Is it the complexity that Refinery brings to the table? Maybe. Refinery does what it does, but it is something of a beast. If you follow the rules closely, you’ll end up developing a Rails application with an excessive number of Engines, which is really just another way of saying that you’ll be fumbling through a messy file explosion. (What view is that engine in? Hold on, let me click through five levels of folders….) There are those of you who will shout “Sinatra, you should use Sinatra?” But that’s really not what I came to Rails for.

I know I have unrealistic expectations. I want it all, and I want it to be easy: I want straightforward defaults, but I also want customizations to be things I can understand. Take the intersection of Devise, Refinery, and Omniauth as an example. All three of these frameworks are first-class, don’t get me wrong. (I lied, Devise and Omniauth are first-class, and Refinery is an awful mess.) Making them work seamlessly together is an obtuse nightmare – a documentation desert littered with wreckage.
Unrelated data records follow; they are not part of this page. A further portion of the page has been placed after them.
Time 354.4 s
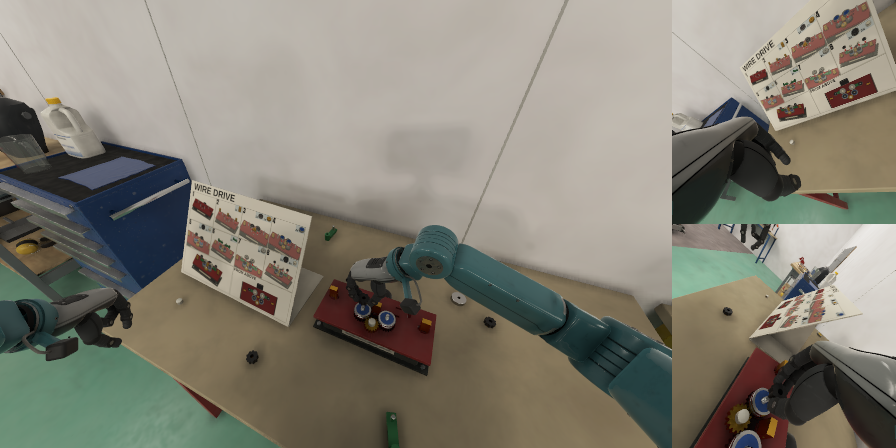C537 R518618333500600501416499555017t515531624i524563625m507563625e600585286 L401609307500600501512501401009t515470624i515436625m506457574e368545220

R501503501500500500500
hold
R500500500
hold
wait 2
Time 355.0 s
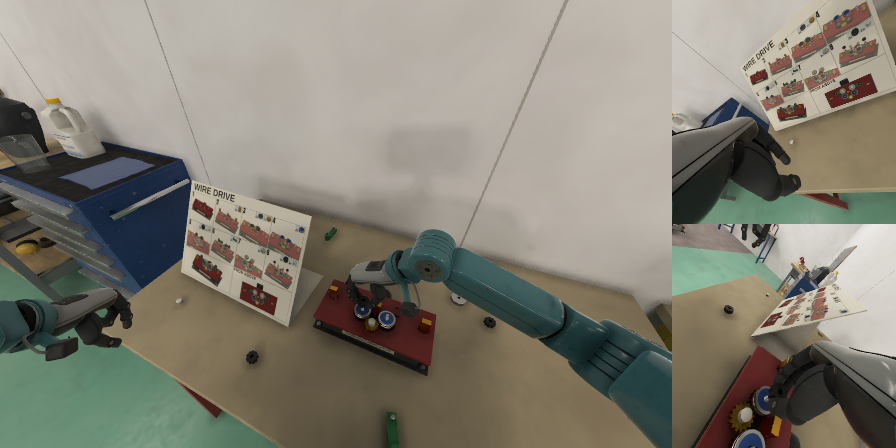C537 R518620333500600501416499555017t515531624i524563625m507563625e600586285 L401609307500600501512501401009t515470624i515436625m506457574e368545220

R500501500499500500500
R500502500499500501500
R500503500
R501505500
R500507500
Frameworks that Eat Frameworks don’t like it when you Customize the Frameworks they Eat

The problem is really that once you start making use of Rails and all of the frameworks built atop of Rails you end up creating an opaque mess of customization. One framework, say Refinery depends on something like Devise. Customize anything and good luck upgrading.

Who really knows what happens during the login process? Oh, I know, we’ll use RubyMine to step through this unpredictable mess. I need to make a simple change to how routes work… oh look Routes have become incomprehensible because you now have 12 difference Refinery engines.

You’ll find yourself staring at incomprehensible mega-frameworks maintained by developers who are unapologetic about how little they care for writing documentation. You’ll also end up with the most common pattern from Hell: the single Rails application that runs an entire business.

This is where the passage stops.